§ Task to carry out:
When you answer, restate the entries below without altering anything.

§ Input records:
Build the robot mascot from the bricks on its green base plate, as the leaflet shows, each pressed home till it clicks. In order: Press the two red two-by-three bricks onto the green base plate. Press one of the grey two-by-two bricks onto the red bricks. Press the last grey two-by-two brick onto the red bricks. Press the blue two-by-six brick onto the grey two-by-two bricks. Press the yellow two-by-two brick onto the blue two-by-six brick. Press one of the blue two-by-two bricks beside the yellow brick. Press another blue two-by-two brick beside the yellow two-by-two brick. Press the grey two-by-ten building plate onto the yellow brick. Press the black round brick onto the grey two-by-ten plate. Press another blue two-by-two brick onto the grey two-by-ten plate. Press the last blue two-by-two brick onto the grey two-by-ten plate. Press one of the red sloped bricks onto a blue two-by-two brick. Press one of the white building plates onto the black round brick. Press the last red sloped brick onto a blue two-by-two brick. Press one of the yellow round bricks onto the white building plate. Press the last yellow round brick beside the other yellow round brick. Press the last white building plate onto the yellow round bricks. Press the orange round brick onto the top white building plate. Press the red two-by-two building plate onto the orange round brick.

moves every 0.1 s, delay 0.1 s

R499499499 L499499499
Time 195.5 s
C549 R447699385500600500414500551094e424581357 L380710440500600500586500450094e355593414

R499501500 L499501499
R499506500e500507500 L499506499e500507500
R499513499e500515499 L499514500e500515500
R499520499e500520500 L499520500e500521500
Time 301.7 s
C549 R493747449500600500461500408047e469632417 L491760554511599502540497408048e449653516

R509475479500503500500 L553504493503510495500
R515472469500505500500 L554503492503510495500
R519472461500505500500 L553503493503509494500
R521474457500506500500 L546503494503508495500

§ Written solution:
Build the robot mascot from the bricks on its green base plate, as the leaflet shows, each pressed home till it clicks. In order: Press the two red two-by-three bricks onto the green base plate. Press one of the grey two-by-two bricks onto the red bricks. Press the last grey two-by-two brick onto the red bricks. Press the blue two-by-six brick onto the grey two-by-two bricks. Press the yellow two-by-two brick onto the blue two-by-six brick. Press one of the blue two-by-two bricks beside the yellow brick. Press another blue two-by-two brick beside the yellow two-by-two brick. Press the grey two-by-ten building plate onto the yellow brick. Press the black round brick onto the grey two-by-ten plate. Press another blue two-by-two brick onto the grey two-by-ten plate. Press the last blue two-by-two brick onto the grey two-by-ten plate. Press one of the red sloped bricks onto a blue two-by-two brick. Press one of the white building plates onto the black round brick. Press the last red sloped brick onto a blue two-by-two brick. Press one of the yellow round bricks onto the white building plate. Press the last yellow round brick beside the other yellow round brick. Press the last white building plate onto the yellow round bricks. Press the orange round brick onto the top white building plate. Press the red two-by-two building plate onto the orange round brick.

moves every 0.1 s, delay 0.1 s

R499499499 L499499499
Time 195.5 s
C549 R447699385500600500414500551094e424581357 L380710440500600500586500450094e355593414

R499501500 L499501499
R499506500e500507500 L499506499e500507500
R499513499e500515499 L499514500e500515500
R499520499e500520500 L499520500e500521500
Time 301.7 s
C549 R493747449500600500461500408047e469632417 L491760554511599502540497408048e449653516

R509475479500503500500 L553504493503510495500
R515472469500505500500 L554503492503510495500
R519472461500505500500 L553503493503509494500
R521474457500506500500 L546503494503508495500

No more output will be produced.